{Guest Review} Slice of Cherry by Dia Reeves

Editor’s Note: This is a special guest review from my mom. Sandra is a retired high school English teacher with a lot of opinions and a newfound love of YA literature and urban fantasy—she’s a longtime fan of horror, campy mysteries and police procedurals. As a kid, her goal was to grow up to be Nancy Drew, so much so that she carried around a notebook to report on her neighbors’ potential criminal activities. We’re hoping that she’ll start every review like this one—with an f-bomb.

Evisceration is so fucking cool!

Kit and Fancy, the Cordelle sisters, take you through a portal into another world that’s bizarre and fascinating.

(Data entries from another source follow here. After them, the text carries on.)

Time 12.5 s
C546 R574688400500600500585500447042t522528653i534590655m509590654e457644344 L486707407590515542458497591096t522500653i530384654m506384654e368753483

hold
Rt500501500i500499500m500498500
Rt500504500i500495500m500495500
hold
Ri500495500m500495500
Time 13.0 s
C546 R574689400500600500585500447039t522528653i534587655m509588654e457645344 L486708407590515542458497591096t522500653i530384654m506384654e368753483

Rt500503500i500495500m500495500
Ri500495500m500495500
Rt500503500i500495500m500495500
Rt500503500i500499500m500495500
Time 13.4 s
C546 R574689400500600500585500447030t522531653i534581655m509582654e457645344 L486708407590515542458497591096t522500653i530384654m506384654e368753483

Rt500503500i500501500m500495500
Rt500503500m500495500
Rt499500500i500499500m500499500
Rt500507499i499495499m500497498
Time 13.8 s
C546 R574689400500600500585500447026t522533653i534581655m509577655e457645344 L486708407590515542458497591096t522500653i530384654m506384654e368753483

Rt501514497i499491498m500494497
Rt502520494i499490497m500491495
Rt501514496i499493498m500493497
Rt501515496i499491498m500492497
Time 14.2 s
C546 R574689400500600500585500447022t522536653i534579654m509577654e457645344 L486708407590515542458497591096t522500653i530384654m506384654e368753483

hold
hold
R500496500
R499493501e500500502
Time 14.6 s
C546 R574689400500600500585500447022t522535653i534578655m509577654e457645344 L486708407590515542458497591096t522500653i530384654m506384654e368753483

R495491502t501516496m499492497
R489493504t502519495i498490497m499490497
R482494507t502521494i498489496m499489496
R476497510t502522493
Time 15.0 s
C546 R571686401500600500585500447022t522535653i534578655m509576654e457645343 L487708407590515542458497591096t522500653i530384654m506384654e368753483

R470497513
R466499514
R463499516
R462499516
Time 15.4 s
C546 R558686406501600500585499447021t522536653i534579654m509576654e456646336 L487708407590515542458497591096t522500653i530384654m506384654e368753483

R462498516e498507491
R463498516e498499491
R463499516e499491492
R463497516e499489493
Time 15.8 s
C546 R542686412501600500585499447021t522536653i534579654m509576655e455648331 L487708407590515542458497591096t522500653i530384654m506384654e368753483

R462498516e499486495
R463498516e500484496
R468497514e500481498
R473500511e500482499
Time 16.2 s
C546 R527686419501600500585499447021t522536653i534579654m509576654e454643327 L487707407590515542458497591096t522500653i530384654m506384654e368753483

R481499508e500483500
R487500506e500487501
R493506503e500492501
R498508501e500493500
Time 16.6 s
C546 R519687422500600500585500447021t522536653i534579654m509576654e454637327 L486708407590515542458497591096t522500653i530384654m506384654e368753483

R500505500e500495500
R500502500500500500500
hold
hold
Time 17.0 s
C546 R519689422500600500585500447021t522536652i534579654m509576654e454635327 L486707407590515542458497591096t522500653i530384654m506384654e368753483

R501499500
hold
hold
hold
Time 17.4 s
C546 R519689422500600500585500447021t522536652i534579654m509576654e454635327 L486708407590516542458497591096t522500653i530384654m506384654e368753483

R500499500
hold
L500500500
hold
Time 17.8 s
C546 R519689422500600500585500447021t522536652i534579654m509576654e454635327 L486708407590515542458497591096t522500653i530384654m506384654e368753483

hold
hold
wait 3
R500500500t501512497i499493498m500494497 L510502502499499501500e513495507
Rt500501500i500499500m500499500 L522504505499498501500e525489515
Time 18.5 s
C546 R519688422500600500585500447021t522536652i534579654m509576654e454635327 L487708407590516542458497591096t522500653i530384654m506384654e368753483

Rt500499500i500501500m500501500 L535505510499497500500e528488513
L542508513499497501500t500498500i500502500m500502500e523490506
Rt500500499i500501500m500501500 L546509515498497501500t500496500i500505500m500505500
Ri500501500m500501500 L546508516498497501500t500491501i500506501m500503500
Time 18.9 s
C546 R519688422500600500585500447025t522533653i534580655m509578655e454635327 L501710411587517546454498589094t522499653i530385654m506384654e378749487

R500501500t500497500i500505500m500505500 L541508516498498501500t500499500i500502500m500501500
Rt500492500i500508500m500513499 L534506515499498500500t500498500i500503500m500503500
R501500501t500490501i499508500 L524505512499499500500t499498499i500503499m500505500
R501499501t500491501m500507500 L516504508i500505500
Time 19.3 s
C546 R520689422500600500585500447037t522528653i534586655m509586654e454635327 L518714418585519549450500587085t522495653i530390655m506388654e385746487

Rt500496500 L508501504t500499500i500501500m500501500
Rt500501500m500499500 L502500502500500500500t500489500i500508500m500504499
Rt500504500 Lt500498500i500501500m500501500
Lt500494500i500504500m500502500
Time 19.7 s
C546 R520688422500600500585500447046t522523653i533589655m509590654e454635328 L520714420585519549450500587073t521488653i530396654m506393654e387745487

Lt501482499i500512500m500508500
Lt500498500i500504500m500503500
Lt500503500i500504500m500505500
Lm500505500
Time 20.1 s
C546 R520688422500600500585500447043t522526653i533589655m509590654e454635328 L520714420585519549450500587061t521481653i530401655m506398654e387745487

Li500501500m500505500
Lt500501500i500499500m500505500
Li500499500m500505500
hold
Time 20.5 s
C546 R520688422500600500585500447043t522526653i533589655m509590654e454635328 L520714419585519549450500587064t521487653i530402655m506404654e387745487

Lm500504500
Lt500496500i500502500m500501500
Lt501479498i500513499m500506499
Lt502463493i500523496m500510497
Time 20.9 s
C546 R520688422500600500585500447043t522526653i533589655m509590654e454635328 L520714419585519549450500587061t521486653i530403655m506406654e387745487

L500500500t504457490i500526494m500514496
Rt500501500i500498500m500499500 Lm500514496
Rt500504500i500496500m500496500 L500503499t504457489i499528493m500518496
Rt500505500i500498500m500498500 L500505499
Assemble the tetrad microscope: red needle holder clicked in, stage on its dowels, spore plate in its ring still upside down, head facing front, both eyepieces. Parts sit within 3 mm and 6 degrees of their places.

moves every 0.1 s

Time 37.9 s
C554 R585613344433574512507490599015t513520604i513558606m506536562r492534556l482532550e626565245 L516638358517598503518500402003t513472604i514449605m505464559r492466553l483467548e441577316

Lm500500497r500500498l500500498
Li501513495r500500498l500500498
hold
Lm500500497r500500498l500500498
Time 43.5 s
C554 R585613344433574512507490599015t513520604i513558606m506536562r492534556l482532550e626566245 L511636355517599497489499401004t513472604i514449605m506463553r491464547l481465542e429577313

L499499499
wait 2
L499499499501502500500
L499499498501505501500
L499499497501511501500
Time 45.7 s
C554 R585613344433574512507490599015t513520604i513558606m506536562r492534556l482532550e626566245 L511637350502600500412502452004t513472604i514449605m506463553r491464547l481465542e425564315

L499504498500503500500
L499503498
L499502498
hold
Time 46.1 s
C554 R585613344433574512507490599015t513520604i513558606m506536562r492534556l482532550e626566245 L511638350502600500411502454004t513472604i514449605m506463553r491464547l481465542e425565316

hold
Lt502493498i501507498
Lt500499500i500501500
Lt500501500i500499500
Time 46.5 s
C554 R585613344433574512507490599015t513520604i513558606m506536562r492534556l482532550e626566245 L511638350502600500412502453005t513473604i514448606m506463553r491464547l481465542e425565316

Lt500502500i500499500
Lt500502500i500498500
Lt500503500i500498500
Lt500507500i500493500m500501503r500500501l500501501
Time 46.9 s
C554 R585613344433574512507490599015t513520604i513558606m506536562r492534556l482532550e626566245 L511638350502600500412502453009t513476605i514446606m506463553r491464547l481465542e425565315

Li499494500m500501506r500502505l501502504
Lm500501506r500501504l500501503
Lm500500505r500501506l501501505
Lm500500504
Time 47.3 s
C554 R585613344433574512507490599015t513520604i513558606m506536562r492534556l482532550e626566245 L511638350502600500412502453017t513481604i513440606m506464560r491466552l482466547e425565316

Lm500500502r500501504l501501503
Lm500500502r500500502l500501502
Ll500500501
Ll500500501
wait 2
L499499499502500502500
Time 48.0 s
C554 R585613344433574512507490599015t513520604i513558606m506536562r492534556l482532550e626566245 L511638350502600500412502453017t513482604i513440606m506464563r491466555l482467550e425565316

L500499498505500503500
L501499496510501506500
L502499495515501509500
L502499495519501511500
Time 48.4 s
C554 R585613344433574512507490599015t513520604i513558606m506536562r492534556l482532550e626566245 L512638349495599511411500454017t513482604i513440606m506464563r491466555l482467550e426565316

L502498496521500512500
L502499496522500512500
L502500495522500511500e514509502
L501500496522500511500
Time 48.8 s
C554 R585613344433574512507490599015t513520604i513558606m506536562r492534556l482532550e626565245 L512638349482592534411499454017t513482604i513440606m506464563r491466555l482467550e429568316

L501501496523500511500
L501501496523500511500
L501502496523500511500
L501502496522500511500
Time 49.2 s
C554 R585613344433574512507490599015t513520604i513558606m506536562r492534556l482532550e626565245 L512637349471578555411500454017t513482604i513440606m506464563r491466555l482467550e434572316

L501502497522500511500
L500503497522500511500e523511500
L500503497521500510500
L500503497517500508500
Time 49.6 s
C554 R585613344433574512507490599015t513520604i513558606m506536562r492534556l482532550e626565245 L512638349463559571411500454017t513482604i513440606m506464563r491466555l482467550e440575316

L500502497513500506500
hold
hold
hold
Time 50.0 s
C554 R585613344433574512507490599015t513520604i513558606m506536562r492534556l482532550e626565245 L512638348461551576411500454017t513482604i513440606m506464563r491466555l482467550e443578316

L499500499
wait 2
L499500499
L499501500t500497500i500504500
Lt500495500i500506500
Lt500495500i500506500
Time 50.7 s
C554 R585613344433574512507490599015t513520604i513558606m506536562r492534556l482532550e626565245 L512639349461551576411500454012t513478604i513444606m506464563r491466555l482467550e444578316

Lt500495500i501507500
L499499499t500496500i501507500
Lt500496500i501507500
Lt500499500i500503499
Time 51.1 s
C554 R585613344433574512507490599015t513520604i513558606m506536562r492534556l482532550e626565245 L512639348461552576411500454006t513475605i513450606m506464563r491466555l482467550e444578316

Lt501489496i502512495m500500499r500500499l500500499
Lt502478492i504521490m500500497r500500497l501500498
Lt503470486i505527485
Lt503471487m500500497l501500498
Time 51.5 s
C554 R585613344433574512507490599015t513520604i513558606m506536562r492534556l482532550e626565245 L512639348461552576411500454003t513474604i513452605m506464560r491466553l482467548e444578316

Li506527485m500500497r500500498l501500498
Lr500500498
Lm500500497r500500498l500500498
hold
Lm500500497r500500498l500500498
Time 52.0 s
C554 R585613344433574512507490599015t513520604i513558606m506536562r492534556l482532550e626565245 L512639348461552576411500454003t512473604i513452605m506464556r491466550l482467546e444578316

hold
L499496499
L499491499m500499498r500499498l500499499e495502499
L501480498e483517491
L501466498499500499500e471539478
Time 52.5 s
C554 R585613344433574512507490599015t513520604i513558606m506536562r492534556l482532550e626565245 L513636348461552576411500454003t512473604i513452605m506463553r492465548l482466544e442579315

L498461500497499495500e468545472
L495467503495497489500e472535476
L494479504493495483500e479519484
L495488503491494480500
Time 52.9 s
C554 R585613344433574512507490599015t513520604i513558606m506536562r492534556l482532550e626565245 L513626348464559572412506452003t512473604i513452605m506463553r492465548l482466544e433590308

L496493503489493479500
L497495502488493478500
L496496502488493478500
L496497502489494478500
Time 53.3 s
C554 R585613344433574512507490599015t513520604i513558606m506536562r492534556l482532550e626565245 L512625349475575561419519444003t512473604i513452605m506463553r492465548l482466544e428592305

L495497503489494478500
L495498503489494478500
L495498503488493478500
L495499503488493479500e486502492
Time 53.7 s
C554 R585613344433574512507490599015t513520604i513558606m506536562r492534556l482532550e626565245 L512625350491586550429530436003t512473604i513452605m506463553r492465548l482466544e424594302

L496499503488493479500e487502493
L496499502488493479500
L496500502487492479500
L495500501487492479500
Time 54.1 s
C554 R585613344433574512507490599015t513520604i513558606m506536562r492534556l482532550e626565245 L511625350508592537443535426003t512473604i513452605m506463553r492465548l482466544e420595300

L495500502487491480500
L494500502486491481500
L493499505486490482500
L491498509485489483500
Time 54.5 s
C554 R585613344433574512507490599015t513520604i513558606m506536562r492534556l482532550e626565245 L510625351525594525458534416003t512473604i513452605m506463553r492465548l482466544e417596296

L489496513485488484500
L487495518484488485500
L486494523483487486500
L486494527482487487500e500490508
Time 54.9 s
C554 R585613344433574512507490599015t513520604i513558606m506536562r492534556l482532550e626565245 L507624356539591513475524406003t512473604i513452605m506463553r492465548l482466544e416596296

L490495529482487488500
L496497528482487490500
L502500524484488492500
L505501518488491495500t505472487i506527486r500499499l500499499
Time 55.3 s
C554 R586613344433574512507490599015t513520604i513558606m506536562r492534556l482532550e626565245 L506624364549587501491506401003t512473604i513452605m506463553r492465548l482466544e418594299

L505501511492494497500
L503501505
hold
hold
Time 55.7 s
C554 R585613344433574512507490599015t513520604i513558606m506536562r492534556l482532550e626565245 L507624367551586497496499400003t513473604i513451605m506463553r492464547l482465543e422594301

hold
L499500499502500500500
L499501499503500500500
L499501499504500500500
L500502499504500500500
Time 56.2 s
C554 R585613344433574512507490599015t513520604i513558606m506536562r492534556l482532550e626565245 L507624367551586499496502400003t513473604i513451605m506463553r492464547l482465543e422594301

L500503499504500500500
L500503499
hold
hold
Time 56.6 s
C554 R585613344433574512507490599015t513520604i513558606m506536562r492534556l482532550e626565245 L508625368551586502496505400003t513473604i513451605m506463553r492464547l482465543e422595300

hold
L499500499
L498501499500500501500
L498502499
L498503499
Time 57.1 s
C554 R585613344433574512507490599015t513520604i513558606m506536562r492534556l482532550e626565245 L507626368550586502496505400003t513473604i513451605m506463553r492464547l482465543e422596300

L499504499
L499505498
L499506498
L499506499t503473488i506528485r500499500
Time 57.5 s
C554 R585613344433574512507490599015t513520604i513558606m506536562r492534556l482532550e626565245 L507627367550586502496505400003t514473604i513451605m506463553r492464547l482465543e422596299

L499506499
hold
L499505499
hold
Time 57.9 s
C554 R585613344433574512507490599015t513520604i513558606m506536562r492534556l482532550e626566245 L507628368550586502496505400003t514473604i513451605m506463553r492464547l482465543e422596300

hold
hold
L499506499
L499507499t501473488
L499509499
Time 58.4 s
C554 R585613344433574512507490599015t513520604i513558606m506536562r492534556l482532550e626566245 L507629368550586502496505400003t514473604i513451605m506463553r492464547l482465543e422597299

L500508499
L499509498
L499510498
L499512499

It’s a world where evisceration’s cool, where a crowd of gorgeous people born to carry their heads in their hands have star status, where imps pass from one person to another through kisses and buried bodies grow into trees sprouting the fruit of their inhumanity.

Portero, Kit and Fancy’s hometown, is a place unlike, yet like, those we know.

The Mortmaines, who wear only green as a uniform, keep the town safe from monsters who might swallow the town whole. Portero, the abode of the strange and fabulous, grows docile trees unlike anything growing in the wild, has redbrick streets and low colorful buildings holding secrets that live there breeding and boiling under the surface crippling the minds and actions of its people. Portero, a place where nonetheless love and kindness still flourishes.

If you’ve not had parents, not experienced the uncertainty of adolescence, not felt the sting of prejudgement nor disapproval of others, then Slice of Cherry’s not one that you would relate to.

For the rest of us, it’s a trip down a rabbit hole of madness and hope.

Descendents of their father, the infamous Bonesaw Killer, and their mother, the kind and wise Madda, the sisters take the mantle of their father following a dark desire to kill, but unlike their father to kill only those deserving of death. Indulging in their birthright leads to the discovery of a portal that opens into a fine world, The Happy Place. It gives them the perfect ground to leave the slain. How can there be crime if there’s no evidence?

Woven into their Mad Hatter’s world comes depth of understanding, self discovery and love. Step into the land of Portero and The Happy Place.

It’s worth letting go of your imagination to find a world beyond our own.